Sometimes physically removing yourself from the situation is all you can manage. That’s still a response. It still sends a signal.
If nothing changes: what’s your play then?
You spoke up. You tried a one-on-one. Maybe you emailed. The jokes continue.
That’s data. It tells you:
- This attending is not going to change because of you.
- The institution either can’t or won’t rein them in, at least right now.
At that point, you shift from “fix this person” to “protect myself and others.”
That might mean:
- Limiting one-on-one time with them when you can
- Documenting carefully after every bad incident
- Steering more vulnerable students away from their team
- Choosing rotation and mentor pathways that minimize their influence on your future
- Looking for institutions (for fellowship, job) where this behavior is not brushed off
You are not a failure because you couldn’t reform a 30-year attending with three kids in college and a god complex.
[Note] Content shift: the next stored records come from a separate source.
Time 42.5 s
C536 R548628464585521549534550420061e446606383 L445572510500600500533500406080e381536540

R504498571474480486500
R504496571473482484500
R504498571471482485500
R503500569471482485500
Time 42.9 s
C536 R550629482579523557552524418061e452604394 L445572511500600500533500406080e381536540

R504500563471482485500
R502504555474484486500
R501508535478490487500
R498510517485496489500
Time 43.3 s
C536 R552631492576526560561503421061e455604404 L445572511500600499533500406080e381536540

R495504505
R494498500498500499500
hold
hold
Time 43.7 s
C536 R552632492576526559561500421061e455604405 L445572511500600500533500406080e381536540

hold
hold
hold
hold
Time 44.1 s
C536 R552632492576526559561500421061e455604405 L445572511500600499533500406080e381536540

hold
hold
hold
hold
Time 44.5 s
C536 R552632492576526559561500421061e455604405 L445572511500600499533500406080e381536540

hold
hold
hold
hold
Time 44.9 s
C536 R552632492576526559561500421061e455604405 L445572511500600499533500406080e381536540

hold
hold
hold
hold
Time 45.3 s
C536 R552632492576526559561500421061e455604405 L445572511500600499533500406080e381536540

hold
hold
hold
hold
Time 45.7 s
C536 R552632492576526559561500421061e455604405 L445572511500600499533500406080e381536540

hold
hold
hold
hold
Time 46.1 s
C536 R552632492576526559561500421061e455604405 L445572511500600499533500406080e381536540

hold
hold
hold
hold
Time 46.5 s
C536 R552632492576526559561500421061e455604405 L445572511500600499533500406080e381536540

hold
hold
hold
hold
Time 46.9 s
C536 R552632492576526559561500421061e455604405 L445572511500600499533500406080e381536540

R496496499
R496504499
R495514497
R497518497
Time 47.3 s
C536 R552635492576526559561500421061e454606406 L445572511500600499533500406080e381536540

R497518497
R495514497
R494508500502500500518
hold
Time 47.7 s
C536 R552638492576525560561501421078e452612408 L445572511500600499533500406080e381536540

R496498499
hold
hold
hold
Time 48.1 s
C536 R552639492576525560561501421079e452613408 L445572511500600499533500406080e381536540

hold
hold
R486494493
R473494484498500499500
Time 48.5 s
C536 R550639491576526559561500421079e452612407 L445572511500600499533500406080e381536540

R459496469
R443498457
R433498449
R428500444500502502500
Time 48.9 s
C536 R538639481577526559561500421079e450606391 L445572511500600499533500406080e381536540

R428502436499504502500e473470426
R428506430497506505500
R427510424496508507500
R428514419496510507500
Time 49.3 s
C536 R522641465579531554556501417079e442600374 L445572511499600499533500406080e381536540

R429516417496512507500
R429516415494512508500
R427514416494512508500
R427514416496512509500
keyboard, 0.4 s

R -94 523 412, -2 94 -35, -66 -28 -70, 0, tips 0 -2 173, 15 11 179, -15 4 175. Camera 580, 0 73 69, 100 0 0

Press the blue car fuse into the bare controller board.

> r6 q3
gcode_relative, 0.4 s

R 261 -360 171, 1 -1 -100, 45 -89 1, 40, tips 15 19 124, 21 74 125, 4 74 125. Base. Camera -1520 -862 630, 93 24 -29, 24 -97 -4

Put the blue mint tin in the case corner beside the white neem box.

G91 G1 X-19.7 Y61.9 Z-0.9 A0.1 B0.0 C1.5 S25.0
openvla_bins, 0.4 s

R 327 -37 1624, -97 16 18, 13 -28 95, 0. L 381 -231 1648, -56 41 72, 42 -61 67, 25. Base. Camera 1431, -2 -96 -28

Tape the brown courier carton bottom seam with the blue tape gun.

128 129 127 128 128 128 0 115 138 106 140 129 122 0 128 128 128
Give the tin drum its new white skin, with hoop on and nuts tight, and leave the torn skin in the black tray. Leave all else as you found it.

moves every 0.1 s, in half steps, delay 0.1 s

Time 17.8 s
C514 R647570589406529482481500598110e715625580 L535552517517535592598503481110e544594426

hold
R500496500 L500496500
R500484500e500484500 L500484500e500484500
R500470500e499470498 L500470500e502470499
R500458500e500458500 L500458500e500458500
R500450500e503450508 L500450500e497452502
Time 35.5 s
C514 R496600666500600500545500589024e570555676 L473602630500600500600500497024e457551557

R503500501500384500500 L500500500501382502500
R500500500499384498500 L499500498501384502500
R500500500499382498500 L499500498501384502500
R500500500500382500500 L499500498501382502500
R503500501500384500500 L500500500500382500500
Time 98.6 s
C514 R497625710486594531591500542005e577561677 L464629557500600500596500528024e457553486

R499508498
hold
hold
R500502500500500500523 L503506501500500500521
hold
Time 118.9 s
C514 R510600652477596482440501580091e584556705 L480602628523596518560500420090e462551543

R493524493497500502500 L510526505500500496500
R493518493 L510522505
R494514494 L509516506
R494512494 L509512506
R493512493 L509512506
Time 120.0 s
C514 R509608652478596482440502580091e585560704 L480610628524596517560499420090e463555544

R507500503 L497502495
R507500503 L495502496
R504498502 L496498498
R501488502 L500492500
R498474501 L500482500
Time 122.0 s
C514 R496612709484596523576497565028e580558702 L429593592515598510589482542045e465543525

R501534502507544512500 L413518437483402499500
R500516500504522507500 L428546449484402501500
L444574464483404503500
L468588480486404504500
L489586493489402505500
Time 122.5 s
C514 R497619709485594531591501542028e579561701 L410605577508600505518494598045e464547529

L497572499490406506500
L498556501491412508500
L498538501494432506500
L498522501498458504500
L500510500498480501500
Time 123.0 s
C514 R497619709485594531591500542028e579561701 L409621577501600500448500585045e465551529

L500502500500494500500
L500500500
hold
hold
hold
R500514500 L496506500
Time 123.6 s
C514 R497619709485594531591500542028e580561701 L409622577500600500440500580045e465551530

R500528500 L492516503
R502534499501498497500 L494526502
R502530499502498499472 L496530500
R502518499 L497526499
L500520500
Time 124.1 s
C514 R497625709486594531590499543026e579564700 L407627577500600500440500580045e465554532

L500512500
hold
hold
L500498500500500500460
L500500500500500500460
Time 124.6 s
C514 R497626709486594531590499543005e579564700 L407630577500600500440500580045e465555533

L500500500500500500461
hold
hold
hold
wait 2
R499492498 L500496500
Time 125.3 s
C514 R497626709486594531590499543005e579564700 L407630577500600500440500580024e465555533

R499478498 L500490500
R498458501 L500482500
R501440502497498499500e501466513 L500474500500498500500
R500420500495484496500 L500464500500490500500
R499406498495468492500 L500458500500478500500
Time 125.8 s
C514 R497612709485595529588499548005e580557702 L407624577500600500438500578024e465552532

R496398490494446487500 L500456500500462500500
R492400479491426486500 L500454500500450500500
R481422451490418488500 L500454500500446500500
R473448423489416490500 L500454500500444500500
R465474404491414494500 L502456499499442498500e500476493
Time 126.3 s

Your job is not to be their moral rehab. Your job is to get through training with your integrity—and career—intact.
Bottom line
Three things I want you to walk away with:
- You’re not “too sensitive” for being bothered by harmful humor. That discomfort is a sign your professional values are still alive. Good.
- Having actual phrases ready—micro-pauses, boundary statements, values-based lines—gives you options besides silent resentment or career-risking confrontation.
- If someone’s humor repeatedly crosses into harassment or humiliation, this is no longer a “joke” problem. It’s a professionalism and safety problem—and you’re allowed to treat it like one.